В большом деревенском доме четыре собаки: Феня, Маня, Глаша и Сука Аня. Это не значит, что Маня и Глаша не суки, просто таково полное имя последней по счету собаки, избравшей себе прибежищем, чтобы издохнуть, подъезд городского дома, в котором живут ее будущие хозяева. Приятельница хозяйки, известный искусствовед, снисходит до брюзгливого: «Где четыре, там и двадцать четыре…» А Феня действительно старый рыжий кобелек, которого в свои дурные минуты Профессорская Жена бранит Буридановым ослом: состарившийся Феня мнителен и, опасаясь подвоха, пребывает в глубокой нерешительности перед всеми дверьми. Зато впечатление складывается, что Феня сильно себе на уме. Это не так. Феня очень простодушен.
В отличие от жены, стряпающей безотчетно, Профессор стряпает в состоянии кристальной ясности сознания относительно производимых им действий. Он всегда не прочь отвлечься и что-нибудь приготовить, особенно после того как жена призналась ему, что необъяснимо ненавидит заправлять салаты. Сотрапезники обмениваются редкими репликами. За едой Профессор думает о еде. Жена Профессора воображает море.
«Косу — делая ударение на “о”, — говорит Профессору соседка Люся, проходя с коромыслом по профессорскому участку, — возьми у Композитора”. Люся поводит плечом коромысла в сторону ближайшего дома. Профессору все равно, у кого брать косу, а Профессорская Жена думает, откуда здесь «феня»[1]. Косу приносит сам Композитор, призрачный алкоголик, не занимающий на земле уже никакого осязаемого места. За косу надобно поднести, и Профессорская Жена наливает в граненый стакан до половины водки, а потом с ужасом смотрит, как в прозрачную жидкость падают такие же прозрачные слезы разобиженного Композитора.
Самые густые тени всегда на границе с самым ярким светом. Свет в июне пронзительный и в утреннем саду разгул караваджизма. Куст шиповника осыпан белыми бабочками цветов. Но жена Профессора зачарована кромешным изумрудным провалом в сердцевине куста. «Плерома»[2] — догадывается Жена Профессора.

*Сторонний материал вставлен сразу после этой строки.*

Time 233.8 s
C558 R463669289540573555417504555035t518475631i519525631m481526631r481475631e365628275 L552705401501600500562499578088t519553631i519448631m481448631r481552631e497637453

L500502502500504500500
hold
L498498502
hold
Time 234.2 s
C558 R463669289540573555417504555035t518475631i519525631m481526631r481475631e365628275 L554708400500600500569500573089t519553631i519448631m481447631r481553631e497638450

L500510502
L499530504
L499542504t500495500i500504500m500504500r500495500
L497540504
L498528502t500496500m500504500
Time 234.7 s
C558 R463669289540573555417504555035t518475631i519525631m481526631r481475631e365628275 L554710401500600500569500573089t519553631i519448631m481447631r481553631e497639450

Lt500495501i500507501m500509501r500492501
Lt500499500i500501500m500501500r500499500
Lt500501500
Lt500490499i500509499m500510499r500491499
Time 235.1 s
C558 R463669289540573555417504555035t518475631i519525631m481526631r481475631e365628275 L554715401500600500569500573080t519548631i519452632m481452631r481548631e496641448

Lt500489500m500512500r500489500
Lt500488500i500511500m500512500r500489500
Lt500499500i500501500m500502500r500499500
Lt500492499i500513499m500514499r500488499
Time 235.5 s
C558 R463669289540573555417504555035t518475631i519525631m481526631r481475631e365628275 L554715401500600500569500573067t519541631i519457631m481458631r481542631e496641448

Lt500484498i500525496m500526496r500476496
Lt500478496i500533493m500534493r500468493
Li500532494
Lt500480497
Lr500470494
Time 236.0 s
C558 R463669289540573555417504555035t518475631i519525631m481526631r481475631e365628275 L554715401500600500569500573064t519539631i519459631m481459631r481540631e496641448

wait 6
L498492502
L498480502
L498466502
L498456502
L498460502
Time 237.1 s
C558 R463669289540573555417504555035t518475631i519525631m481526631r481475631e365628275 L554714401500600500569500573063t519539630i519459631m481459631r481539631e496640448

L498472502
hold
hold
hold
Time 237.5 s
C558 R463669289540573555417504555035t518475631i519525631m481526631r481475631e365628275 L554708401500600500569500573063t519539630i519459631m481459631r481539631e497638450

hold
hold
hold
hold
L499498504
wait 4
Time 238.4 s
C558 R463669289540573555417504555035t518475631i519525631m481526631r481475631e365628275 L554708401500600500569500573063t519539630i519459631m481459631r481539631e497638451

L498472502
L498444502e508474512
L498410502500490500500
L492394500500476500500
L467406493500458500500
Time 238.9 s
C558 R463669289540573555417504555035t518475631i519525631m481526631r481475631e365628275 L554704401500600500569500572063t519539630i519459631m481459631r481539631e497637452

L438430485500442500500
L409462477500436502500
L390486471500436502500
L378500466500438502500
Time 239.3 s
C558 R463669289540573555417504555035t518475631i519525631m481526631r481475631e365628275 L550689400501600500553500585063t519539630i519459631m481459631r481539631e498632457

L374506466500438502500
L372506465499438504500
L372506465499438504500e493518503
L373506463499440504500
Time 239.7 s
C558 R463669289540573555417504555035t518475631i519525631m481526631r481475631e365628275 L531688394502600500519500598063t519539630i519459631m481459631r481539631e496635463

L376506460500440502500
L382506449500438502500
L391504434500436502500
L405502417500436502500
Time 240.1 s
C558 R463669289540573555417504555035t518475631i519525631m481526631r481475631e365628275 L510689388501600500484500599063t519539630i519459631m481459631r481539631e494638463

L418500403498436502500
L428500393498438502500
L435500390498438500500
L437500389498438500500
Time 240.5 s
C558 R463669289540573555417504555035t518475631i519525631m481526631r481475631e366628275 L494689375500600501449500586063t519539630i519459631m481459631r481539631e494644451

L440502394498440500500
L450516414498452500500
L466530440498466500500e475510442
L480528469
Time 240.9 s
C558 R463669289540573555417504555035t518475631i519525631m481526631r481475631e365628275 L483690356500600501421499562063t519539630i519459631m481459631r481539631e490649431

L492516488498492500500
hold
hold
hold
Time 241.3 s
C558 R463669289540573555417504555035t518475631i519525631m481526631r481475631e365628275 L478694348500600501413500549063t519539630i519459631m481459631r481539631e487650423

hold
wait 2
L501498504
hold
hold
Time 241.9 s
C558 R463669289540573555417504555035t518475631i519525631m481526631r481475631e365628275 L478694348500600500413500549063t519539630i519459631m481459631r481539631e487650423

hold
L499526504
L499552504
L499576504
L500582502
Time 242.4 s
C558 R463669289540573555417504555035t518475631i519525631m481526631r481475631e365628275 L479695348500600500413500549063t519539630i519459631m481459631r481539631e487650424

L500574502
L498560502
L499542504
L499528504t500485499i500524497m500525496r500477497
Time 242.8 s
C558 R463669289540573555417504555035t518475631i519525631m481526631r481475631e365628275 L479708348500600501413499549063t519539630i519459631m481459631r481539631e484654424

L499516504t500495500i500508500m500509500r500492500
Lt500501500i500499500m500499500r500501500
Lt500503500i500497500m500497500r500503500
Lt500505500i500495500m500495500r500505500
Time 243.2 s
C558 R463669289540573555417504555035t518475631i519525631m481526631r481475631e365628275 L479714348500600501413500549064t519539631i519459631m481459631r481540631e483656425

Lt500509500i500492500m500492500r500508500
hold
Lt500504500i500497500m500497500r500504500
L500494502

Сука Аня сполна хлебнула в жизни лиха и за появившихся у нее хозяев готова положить живот в любой точке пространства и времени. Она твердо знает: тяжелейший из грехов — обман доверия. Взгляд, которым Сука Аня глядит на хозяев, струит ангельскую духовную любовь, обволакивающую и растворяющую во влажных клубящихся испарениях не только фигуры хозяев, но и все вещи домашнего обихода. От других людей Сука Аня взгляд угрюмо отводит.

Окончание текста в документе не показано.